Илюша, уйдя из института, работал у Матвеева в бригаде.
— Да не в этом дело, — засмеялся сын.
— А чего смеешься?
Разговор произошел на днях, ехали вместе с завода. Ильин как раз тогда жил у сына после похорон.
— Да смешно: он теперь все боится, что его забудут. Забудут в президиум посадить или в газете не упомянут. Ребята шутят, что он, видно, заболеет от этого, столько переживаний…
Когда-то Матвеев был у них вроде как член семьи. Ни один праздник не проходил без него и без тети Веры, как Ильин и Татьяна вслед за ребятами называли его жену.
— Мы ведь, считай, родственники, — говорил обычно Матвеев после первой же рюмки. — Верно, Михаил? В одной комнате, считай, жили, всех перегородок-то два шкафа.
Но Ильин никогда особенно не любил его хвастливого шумного присутствия. И то, что сегодня на сороковины он не пришел, было даже к лучшему. Каким-то странным тоном он теперь разговаривает, словно посмеиваясь и над Ильиным, и над Большим заводом: «Ну, вы там, кажется, хотели нас обскакать, а вот что вышло…»
Разве в том дело, что хотели кого-то обскакать? Хоть, конечно, шуму было много. Самого Ильина столько раз приезжали фотографировать — не сосчитать! «Что они, сдурели?» — говорил он Макашину, глядя на очередной свой портрет в каком-нибудь журнале. У Макашиных в доме все газеты и журналы, где хоть строчка была про Большой завод, бережно сохранялись. «Ну, накопил ты макулатуры!» — смеялся Ильин.
Макашин тоже смеялся, но видно было, что ему нравится весь этот шум.
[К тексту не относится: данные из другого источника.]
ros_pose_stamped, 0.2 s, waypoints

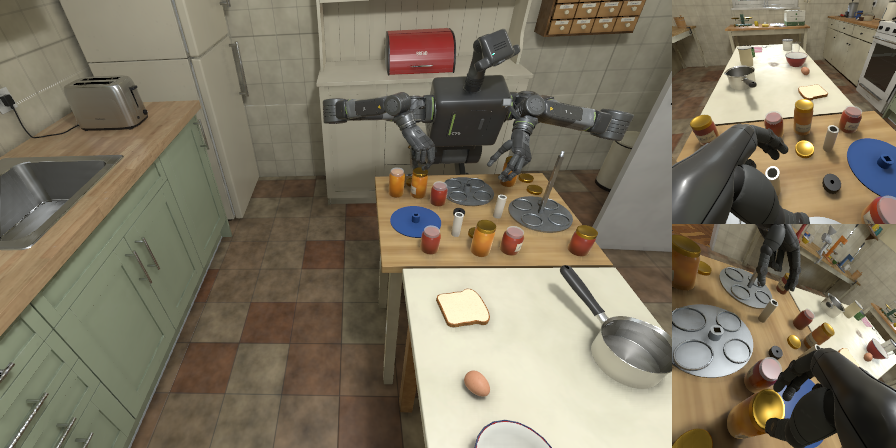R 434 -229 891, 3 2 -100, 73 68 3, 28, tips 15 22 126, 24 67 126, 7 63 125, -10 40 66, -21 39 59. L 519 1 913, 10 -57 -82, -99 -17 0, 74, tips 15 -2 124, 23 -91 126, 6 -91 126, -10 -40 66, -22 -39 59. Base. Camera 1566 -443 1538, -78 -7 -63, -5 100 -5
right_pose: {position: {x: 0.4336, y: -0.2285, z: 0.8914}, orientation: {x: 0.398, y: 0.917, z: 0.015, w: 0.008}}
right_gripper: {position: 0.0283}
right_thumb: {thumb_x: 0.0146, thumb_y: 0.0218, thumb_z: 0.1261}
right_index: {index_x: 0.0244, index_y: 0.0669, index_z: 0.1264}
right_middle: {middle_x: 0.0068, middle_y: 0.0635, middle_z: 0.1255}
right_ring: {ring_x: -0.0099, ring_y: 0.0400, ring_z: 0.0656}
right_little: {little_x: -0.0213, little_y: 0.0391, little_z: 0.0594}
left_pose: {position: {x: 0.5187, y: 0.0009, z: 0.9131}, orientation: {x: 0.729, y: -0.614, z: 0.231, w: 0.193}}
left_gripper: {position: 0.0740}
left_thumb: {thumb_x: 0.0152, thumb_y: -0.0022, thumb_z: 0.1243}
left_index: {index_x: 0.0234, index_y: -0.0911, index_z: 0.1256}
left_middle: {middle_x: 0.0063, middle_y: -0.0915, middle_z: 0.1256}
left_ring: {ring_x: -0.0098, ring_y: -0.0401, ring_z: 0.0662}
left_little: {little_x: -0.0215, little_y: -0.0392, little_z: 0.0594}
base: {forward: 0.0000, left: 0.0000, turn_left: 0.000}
Он даже частенько вслух читал какую-нибудь заметку за столом при всех, разворачивал газеты, журналы, сдвинув в сторону рюмки: «Погляди! Небось не видел? Вон чего про нас пишут!»
Ильин понимал, что должен теперь испытывать Макашин. Стыд. Ему стыдно, что вроде оказался в дураках. Потому и кричал тогда зло и несправедливо, что — стыдно. Ведь как ни крути, получается, что он назвал людей со всей страны, расшумелся, расхвастался. Ну, не он один, конечно, но и он тоже. Ильиных, например, лично он позвал, а они вроде сбежали. Не станешь же каждому объяснять про Таню, про ее болезнь. Даже Толе Григорьеву он не смог ничего объяснить, не смог.
Если бы Таня была, они бы вернулись.
Ильин в первый раз так отчетливо подумал про это: «Если бы Таня была, мы бы вернулись».
Юсупов плакал, когда они уезжали. Сидел у них на кухне и плакал. Выпили, конечно, перед этим, не без того, но ведь не потому взрослый мужик заплакал. Чего-то ему, значит, жалко стало — до слез.